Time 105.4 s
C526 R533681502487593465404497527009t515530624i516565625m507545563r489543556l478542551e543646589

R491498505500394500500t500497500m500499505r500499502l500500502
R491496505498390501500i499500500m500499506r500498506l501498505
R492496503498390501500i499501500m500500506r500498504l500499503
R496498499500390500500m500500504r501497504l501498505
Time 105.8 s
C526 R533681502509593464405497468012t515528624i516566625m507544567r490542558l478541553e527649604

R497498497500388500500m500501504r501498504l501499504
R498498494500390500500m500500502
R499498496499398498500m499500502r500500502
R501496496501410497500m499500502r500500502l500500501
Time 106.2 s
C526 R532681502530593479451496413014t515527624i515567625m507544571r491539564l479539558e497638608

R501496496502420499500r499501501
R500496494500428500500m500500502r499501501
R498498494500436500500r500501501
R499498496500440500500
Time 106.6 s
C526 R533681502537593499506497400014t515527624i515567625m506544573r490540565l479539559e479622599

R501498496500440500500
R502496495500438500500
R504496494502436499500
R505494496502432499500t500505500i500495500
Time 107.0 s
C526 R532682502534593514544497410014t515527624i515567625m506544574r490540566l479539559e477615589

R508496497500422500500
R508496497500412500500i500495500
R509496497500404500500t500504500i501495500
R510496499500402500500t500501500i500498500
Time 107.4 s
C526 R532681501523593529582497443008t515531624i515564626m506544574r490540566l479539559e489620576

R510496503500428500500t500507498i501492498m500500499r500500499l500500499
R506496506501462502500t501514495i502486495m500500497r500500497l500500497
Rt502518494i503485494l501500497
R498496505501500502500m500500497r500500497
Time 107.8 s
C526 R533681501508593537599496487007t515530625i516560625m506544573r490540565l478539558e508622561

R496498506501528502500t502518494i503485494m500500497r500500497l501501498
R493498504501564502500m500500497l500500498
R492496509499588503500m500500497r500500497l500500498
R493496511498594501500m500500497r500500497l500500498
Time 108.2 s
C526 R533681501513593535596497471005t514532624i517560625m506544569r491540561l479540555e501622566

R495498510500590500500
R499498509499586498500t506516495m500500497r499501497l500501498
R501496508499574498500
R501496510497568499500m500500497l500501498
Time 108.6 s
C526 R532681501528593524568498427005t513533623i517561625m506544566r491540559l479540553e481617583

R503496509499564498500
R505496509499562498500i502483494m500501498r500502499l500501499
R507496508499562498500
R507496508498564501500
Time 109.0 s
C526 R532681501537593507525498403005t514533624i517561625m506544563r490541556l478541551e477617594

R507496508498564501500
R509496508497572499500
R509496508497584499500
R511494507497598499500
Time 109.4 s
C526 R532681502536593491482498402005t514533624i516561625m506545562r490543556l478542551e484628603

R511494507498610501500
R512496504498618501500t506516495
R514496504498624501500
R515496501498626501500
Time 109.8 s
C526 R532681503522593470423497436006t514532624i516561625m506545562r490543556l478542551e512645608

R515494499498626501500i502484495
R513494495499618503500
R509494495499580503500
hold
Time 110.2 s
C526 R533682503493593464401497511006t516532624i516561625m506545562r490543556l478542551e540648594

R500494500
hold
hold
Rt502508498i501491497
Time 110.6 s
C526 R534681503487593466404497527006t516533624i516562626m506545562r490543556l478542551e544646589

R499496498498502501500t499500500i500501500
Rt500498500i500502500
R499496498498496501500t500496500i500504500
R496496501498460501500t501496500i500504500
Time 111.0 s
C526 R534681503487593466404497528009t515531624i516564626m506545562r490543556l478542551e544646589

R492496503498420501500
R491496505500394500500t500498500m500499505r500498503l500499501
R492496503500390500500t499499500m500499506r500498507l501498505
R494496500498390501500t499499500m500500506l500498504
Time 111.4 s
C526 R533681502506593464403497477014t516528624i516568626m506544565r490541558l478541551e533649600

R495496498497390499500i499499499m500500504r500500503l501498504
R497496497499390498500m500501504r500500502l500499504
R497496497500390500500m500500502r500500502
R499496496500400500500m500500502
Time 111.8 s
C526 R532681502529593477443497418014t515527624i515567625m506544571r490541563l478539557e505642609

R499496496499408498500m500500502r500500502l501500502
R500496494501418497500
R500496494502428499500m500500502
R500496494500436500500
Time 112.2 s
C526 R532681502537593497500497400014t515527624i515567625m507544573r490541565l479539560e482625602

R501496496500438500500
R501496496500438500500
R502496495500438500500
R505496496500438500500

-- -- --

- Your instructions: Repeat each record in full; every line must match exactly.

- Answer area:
Time 105.4 s
C526 R533681502487593465404497527009t515530624i516565625m507545563r489543556l478542551e543646589

R491498505500394500500t500497500m500499505r500499502l500500502
R491496505498390501500i499500500m500499506r500498506l501498505
R492496503498390501500i499501500m500500506r500498504l500499503
R496498499500390500500m500500504r501497504l501498505
Time 105.8 s
C526 R533681502509593464405497468012t515528624i516566625m507544567r490542558l478541553e527649604

R497498497500388500500m500501504r501498504l501499504
R498498494500390500500m500500502
R499498496499398498500m499500502r500500502
R501496496501410497500m499500502r500500502l500500501
Time 106.2 s
C526 R532681502530593479451496413014t515527624i515567625m507544571r491539564l479539558e497638608

R501496496502420499500r499501501
R500496494500428500500m500500502r499501501
R498498494500436500500r500501501
R499498496500440500500
Time 106.6 s
C526 R533681502537593499506497400014t515527624i515567625m506544573r490540565l479539559e479622599

R501498496500440500500
R502496495500438500500
R504496494502436499500
R505494496502432499500t500505500i500495500
Time 107.0 s
C526 R532682502534593514544497410014t515527624i515567625m506544574r490540566l479539559e477615589

R508496497500422500500
R508496497500412500500i500495500
R509496497500404500500t500504500i501495500
R510496499500402500500t500501500i500498500
Time 107.4 s
C526 R532681501523593529582497443008t515531624i515564626m506544574r490540566l479539559e489620576

R510496503500428500500t500507498i501492498m500500499r500500499l500500499
R506496506501462502500t501514495i502486495m500500497r500500497l500500497
Rt502518494i503485494l501500497
R498496505501500502500m500500497r500500497
Time 107.8 s
C526 R533681501508593537599496487007t515530625i516560625m506544573r490540565l478539558e508622561

R496498506501528502500t502518494i503485494m500500497r500500497l501501498
R493498504501564502500m500500497l500500498
R492496509499588503500m500500497r500500497l500500498
R493496511498594501500m500500497r500500497l500500498
Time 108.2 s
C526 R533681501513593535596497471005t514532624i517560625m506544569r491540561l479540555e501622566

R495498510500590500500
R499498509499586498500t506516495m500500497r499501497l500501498
R501496508499574498500
R501496510497568499500m500500497l500501498
Time 108.6 s
C526 R532681501528593524568498427005t513533623i517561625m506544566r491540559l479540553e481617583

R503496509499564498500
R505496509499562498500i502483494m500501498r500502499l500501499
R507496508499562498500
R507496508498564501500
Time 109.0 s
C526 R532681501537593507525498403005t514533624i517561625m506544563r490541556l478541551e477617594

R507496508498564501500
R509496508497572499500
R509496508497584499500
R511494507497598499500
Time 109.4 s
C526 R532681502536593491482498402005t514533624i516561625m506545562r490543556l478542551e484628603

R511494507498610501500
R512496504498618501500t506516495
R514496504498624501500
R515496501498626501500
Time 109.8 s
C526 R532681503522593470423497436006t514532624i516561625m506545562r490543556l478542551e512645608

R515494499498626501500i502484495
R513494495499618503500
R509494495499580503500
hold
Time 110.2 s
C526 R533682503493593464401497511006t516532624i516561625m506545562r490543556l478542551e540648594

R500494500
hold
hold
Rt502508498i501491497
Time 110.6 s
C526 R534681503487593466404497527006t516533624i516562626m506545562r490543556l478542551e544646589

R499496498498502501500t499500500i500501500
Rt500498500i500502500
R499496498498496501500t500496500i500504500
R496496501498460501500t501496500i500504500
Time 111.0 s
C526 R534681503487593466404497528009t515531624i516564626m506545562r490543556l478542551e544646589

R492496503498420501500
R491496505500394500500t500498500m500499505r500498503l500499501
R492496503500390500500t499499500m500499506r500498507l501498505
R494496500498390501500t499499500m500500506l500498504
Time 111.4 s
C526 R533681502506593464403497477014t516528624i516568626m506544565r490541558l478541551e533649600

R495496498497390499500i499499499m500500504r500500503l501498504
R497496497499390498500m500501504r500500502l500499504
R497496497500390500500m500500502r500500502
R499496496500400500500m500500502
Time 111.8 s
C526 R532681502529593477443497418014t515527624i515567625m506544571r490541563l478539557e505642609

R499496496499408498500m500500502r500500502l501500502
R500496494501418497500
R500496494502428499500m500500502
R500496494500436500500
Time 112.2 s
C526 R532681502537593497500497400014t515527624i515567625m507544573r490541565l479539560e482625602

R501496496500438500500
R501496496500438500500
R502496495500438500500
R505496496500438500500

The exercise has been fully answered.